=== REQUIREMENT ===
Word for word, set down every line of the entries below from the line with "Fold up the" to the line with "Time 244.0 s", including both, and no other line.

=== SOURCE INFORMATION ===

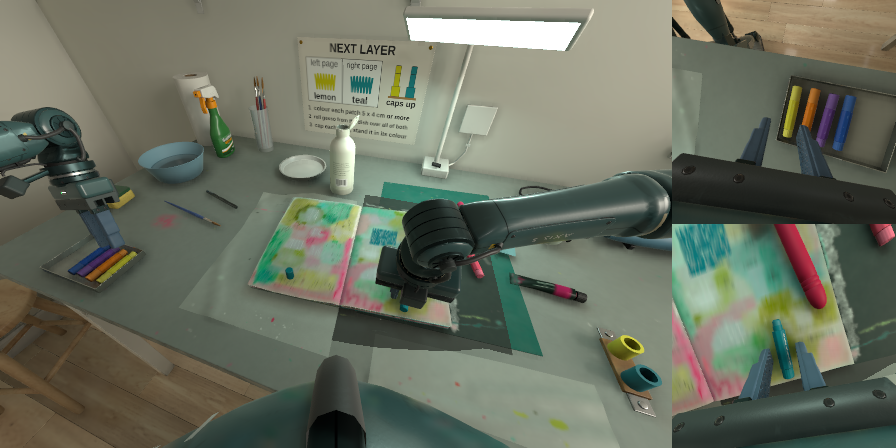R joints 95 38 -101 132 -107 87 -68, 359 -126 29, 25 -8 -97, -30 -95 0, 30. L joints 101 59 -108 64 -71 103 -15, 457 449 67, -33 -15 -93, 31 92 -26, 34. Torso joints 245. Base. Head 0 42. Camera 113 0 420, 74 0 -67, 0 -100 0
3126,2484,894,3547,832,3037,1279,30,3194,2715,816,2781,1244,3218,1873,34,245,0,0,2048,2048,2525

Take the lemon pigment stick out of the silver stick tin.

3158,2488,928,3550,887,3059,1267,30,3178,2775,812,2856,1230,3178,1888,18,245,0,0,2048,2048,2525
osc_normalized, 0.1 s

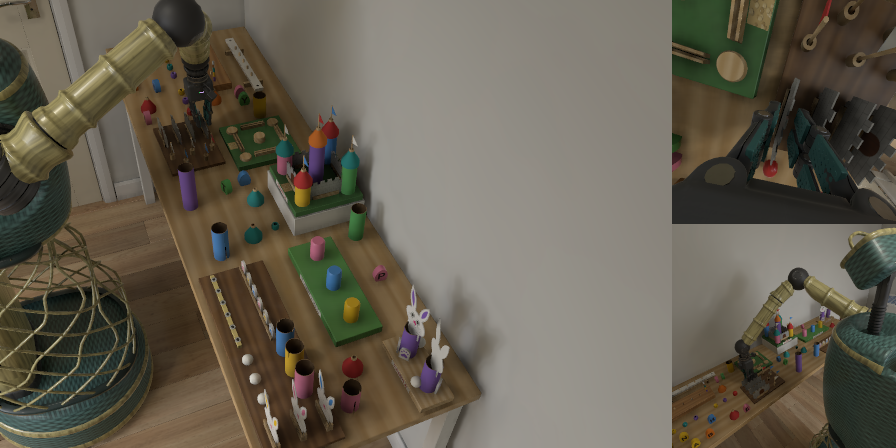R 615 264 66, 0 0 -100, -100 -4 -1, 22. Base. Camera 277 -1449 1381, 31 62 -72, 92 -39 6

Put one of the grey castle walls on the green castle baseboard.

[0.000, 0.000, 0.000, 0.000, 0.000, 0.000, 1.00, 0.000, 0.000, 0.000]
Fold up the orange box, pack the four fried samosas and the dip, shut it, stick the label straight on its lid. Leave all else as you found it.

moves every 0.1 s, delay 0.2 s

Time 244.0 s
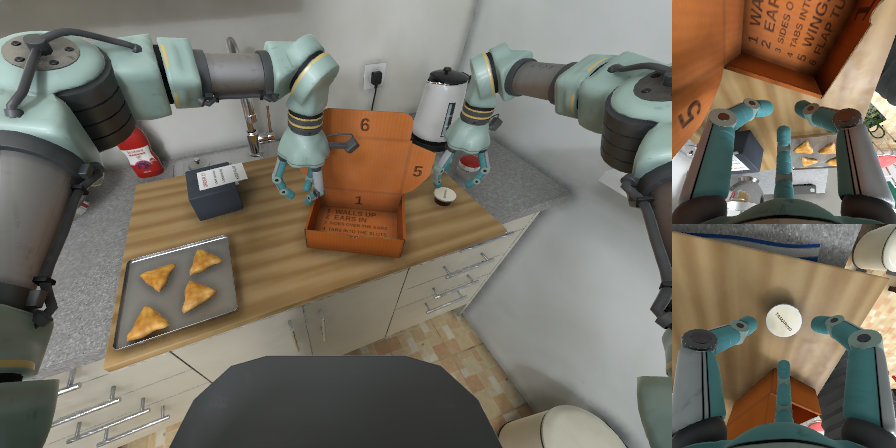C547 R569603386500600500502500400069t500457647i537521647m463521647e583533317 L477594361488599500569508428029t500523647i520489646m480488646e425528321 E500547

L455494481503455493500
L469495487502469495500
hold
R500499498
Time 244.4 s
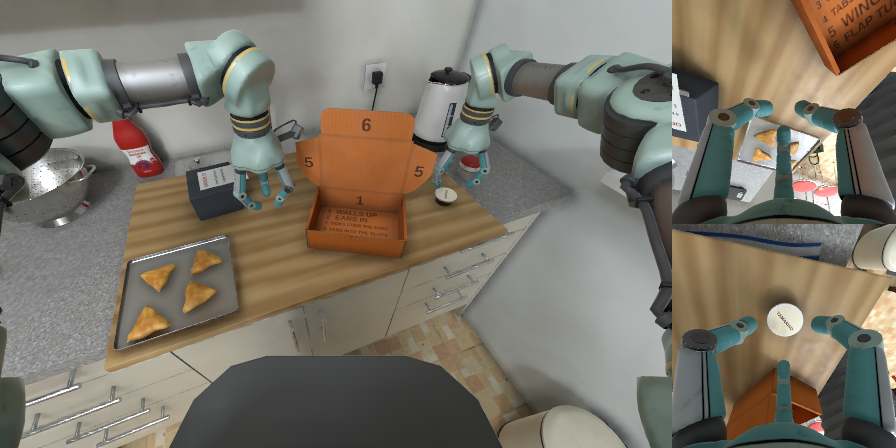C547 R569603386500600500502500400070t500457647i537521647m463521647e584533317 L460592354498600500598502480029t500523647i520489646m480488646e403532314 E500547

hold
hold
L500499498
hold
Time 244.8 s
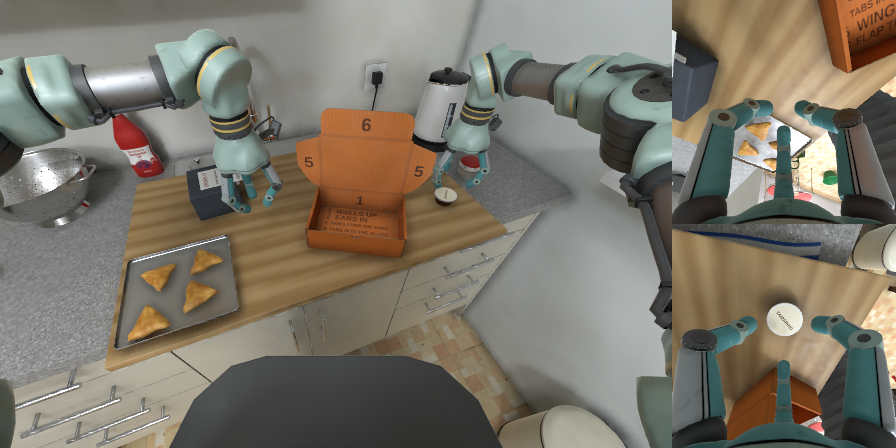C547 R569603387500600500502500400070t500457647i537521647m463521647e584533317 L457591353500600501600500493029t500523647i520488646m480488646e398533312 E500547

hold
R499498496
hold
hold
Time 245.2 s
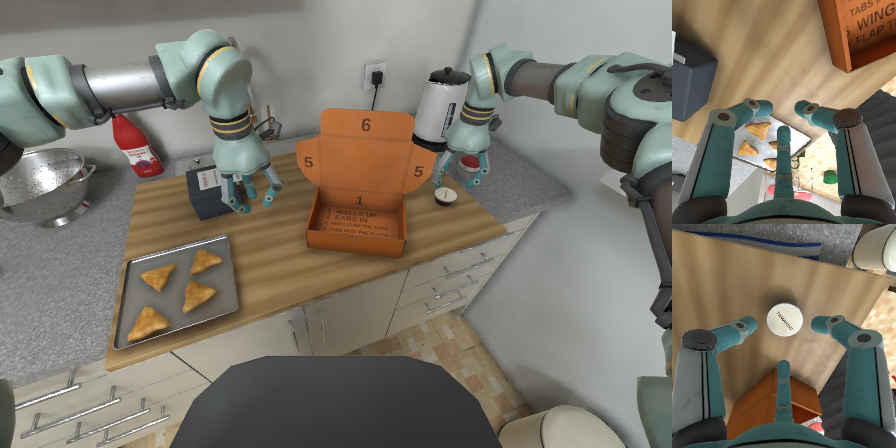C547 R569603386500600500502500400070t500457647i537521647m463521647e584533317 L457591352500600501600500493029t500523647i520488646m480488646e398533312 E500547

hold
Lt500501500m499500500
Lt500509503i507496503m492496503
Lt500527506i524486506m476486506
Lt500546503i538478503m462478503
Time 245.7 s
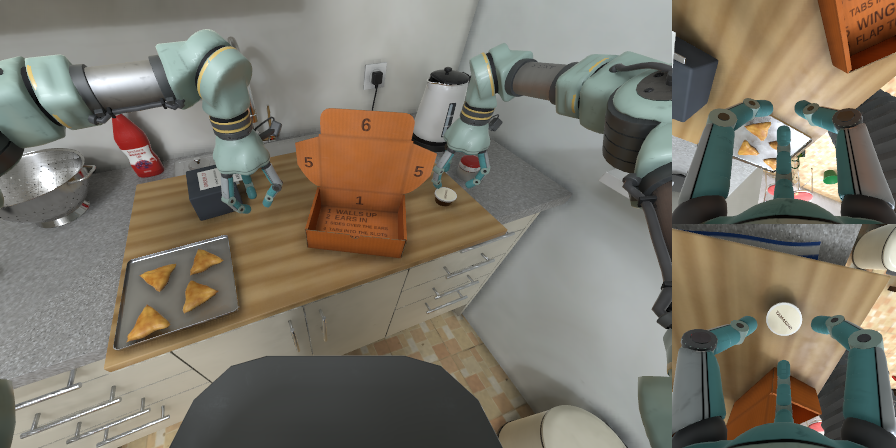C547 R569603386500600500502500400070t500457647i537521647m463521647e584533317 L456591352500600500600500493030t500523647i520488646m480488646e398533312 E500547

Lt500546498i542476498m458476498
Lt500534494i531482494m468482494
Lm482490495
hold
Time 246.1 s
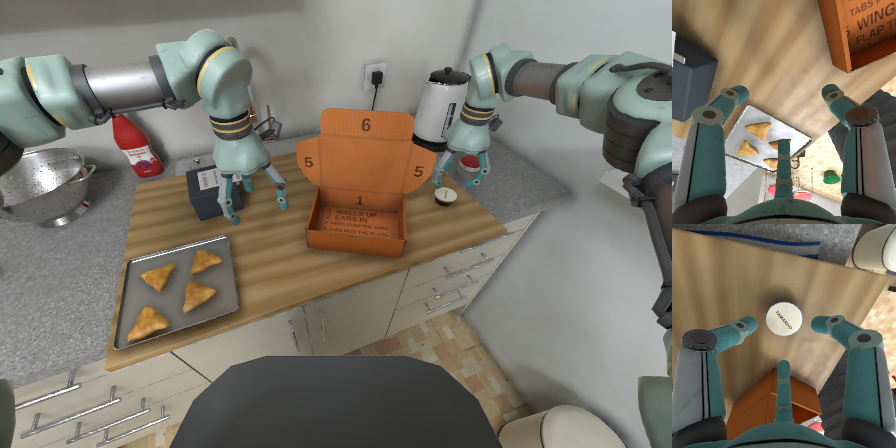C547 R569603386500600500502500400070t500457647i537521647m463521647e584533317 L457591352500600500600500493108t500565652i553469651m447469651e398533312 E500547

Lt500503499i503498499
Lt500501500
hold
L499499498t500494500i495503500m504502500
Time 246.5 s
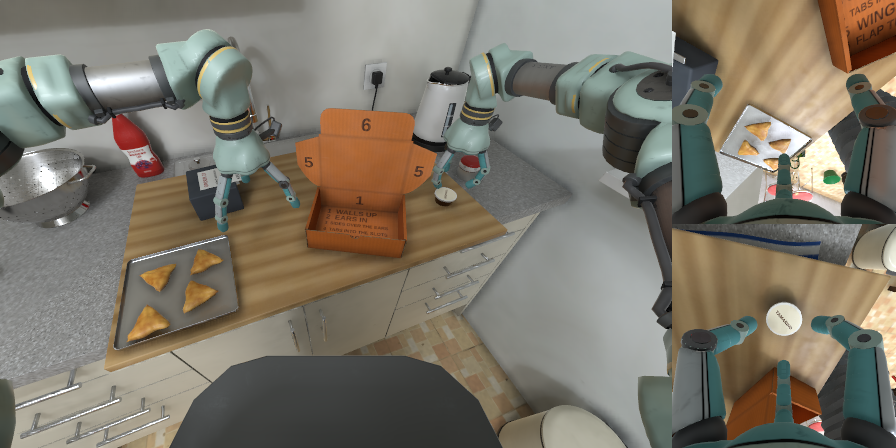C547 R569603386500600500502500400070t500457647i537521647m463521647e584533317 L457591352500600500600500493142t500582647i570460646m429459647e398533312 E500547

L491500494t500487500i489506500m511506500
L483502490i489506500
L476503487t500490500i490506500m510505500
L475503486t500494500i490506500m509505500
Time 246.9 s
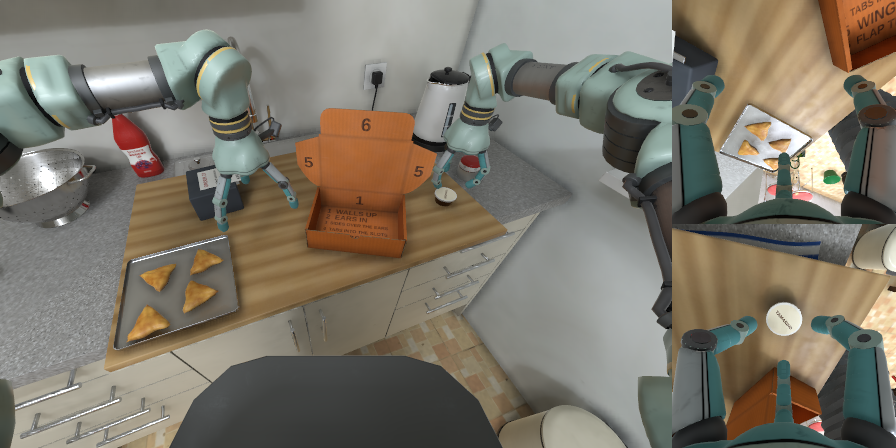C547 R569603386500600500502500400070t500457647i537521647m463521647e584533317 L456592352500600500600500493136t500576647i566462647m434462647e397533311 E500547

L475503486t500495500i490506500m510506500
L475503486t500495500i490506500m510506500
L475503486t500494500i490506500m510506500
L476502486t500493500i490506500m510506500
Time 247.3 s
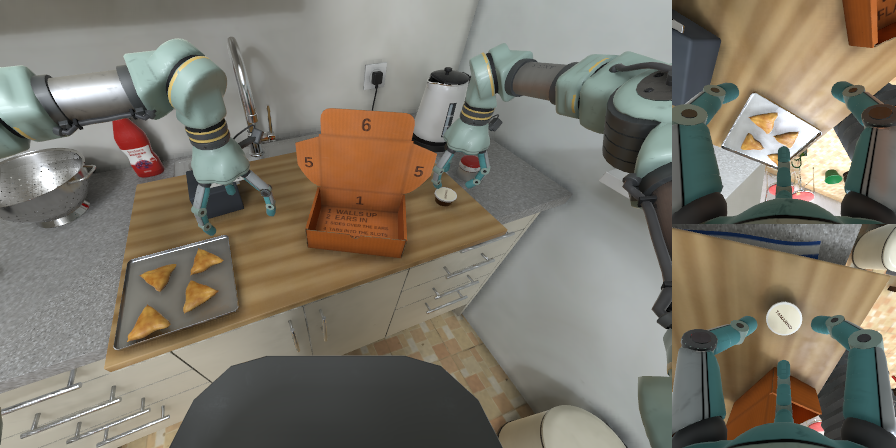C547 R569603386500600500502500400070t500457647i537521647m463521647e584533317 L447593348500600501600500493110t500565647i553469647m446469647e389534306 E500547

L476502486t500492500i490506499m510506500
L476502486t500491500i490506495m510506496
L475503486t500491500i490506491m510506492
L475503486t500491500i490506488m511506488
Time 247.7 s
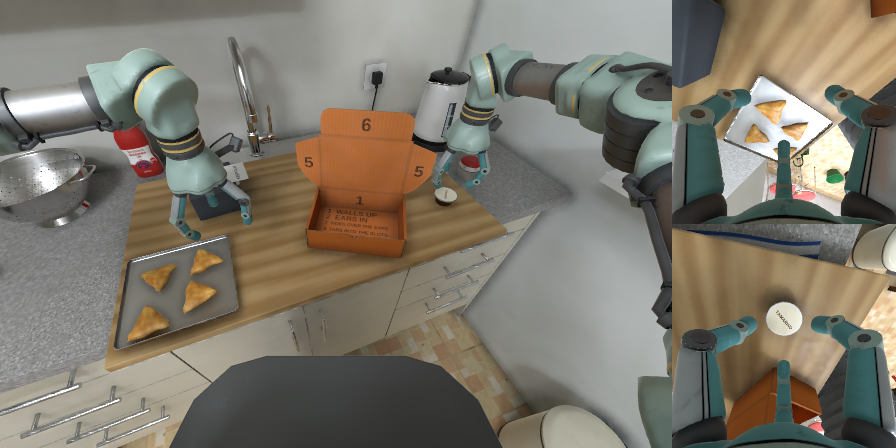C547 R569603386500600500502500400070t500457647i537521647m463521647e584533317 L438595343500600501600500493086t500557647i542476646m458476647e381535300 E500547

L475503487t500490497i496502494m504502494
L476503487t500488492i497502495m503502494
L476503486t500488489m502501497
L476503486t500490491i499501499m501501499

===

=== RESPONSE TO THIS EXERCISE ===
Fold up the orange box, pack the four fried samosas and the dip, shut it, stick the label straight on its lid. Leave all else as you found it.

moves every 0.1 s, delay 0.2 s

Time 244.0 s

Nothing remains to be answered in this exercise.